Devastating indictment of greed, incompetence and corruption
The Royal Commission into Misconduct in the Banking, Superannuation and Financial Services Industry found widespread delinquency, even criminality, in the dealings of bank boards and management
- First published February 4, 2019
Kenneth Hayne could not have been clearer in his message to government. There is a crisis of confidence in the banking and finance sector and trust needs to be urgently restored. Whether this can be achieved, however, is questionable.
At the heart of Hayne’s final report is a finding that, while the foundations of Australia’s financial system remain sound, it is a sector that has been perverted by institutional corruption and in some cases criminality.
An equally damning indictment was made of the regulator, which has failed in its charter to prosecute misconduct and protect consumers from the worst of the banking atrocities.

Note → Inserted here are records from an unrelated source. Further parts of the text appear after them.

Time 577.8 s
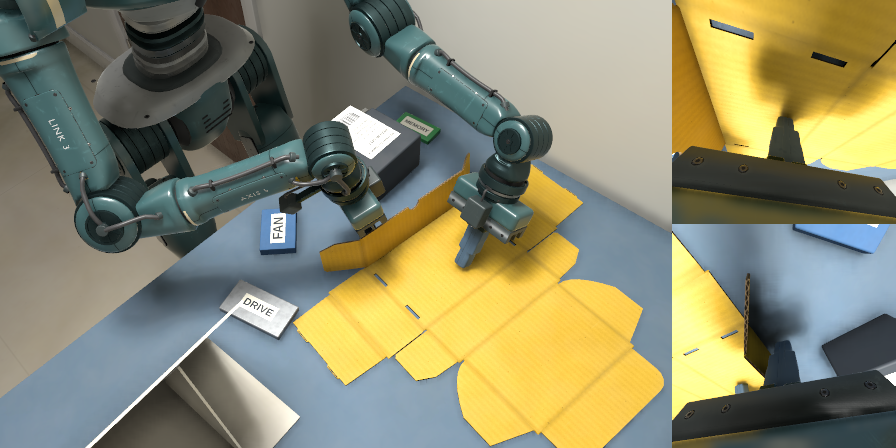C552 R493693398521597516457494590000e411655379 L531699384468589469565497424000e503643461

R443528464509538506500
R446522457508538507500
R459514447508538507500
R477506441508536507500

But the recommendations are sober. There is little in the report that can be seen as having broader consequences for the economy.
And for the government, there is no call for real structural reform of the sector. If anything, most of the recommendations are around the fringes. Nevertheless, the extent of the delinquency by the banks, their boards and senior management has ensured this has become a first-order election issue.
Josh Frydenberg has tried to give the appearance of a government acting decisively by committing to acting on all 76 recommendations.
“My message to the financial sector is that misconduct must end and the interests of consumers must now come first. From today the sector must change, and change forever,” the Treasurer said. The reality is there is little in the reforms suggested by Hayne that will be difficult to implement. If anything, the report was more cautious than expected.
This hasn’t stopped the government from now claiming to have been given the moral authority to not only pursue reforms already before parliament that Labor is blocking but to impose a more punitive legislative framework.
It has also promised a consumer compensation scheme for people subjected to maltreatment.
So far the government hasn’t overreacted.
There is a real danger, however, that the political contest that has been triggered could result in election-frenzied overreach with unintended or unforeseen consequences.
This will now be largely determined by what Labor’s response will be to the findings.
If the current political climate remains unchanged, Opposition leader Bill Shorten’s response becomes critical, given it is likely to be a Shorten government that delivers the reforms.
There will be a great temptation for Shorten and his Treasury spokesman, Chris Bowen, to respond by bashing into the banks and the finance services industry even further.